L’exécutif se refuse toujours à donner un coup de pouce au Smic, jugeant qu’une telle mesure peut dégrader la compétitivité des entreprises et pénaliser les plus petites structures.

En annonçant, lundi 10 décembre dans son discours télévisé prononcé depuis l’Elysée, une progression du Smic à hauteur de 100 € nets par mois « dès 2019 », Emmanuel Macron a satisfait l’une des revendications des « gilets jaunes ». Mais la précision du président de la République selon laquelle l’augmentation du salaire minimum interprofessionnel de croissance se fera « sans qu’il en coûte 1 € de plus pour l’employeur », laisse planer des incertitudes quant à la méthode employée.

Pas de coup de pouce

L’exécutif se refuse toujours à donner un coup de pouce au Smic, jugeant qu’une telle mesure peut dégrader la compétitivité des entreprises et pénaliser les plus petites structures. Le 1er janvier 2019, la hausse du salaire minimum, actuellement à 1 498,47 € bruts par mois pour un temps plein, doit atteindre environ 1,8 %. Mais cette mesure résultera de la seule application de la formule de revalorisation automatique prévue par le Code du travail.

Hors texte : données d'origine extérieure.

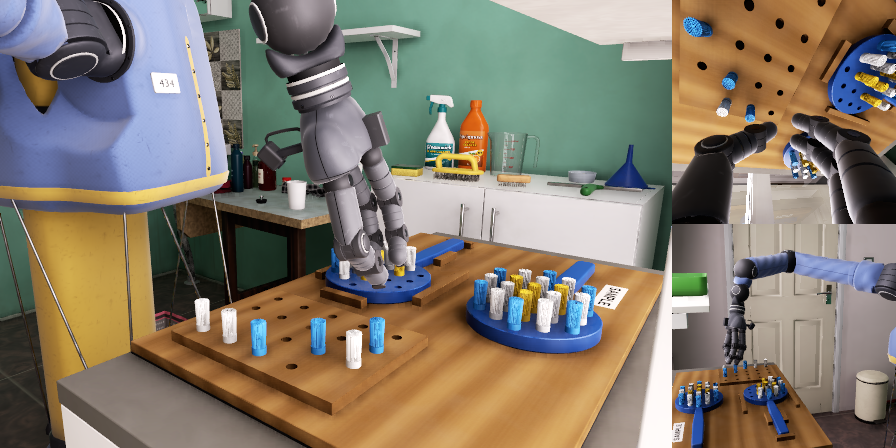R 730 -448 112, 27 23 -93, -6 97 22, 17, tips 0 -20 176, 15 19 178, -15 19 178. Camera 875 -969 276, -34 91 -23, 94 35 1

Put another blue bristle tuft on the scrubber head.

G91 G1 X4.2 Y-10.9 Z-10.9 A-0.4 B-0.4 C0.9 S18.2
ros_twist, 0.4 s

Le secrétaire d’Etat auprès du ministre de l’Education nationale et de la jeunesse, Gabriel Attal, a détaillé mardi les deux voies permettant d’aboutir à une augmentation de 100 €. « Ça peut être [une hausse de] la prime d’activité, des baisses de cotisations ou de charges », a-t-il expliqué sur LCI.

Muriel Pénicaud avait elle expliqué mardi sur France 2 que la progression vantée par Emmanuel Macron « inclut la revalorisation du Smic qui est déjà prévue ». Selon la ministre du Travail, « le reste ça va être la solidarité, ça va être le budget de l’Etat qui va permettre de compléter ces salaires ». Laissant accréditer l’hypothèse d’un bond de la prime d’activité.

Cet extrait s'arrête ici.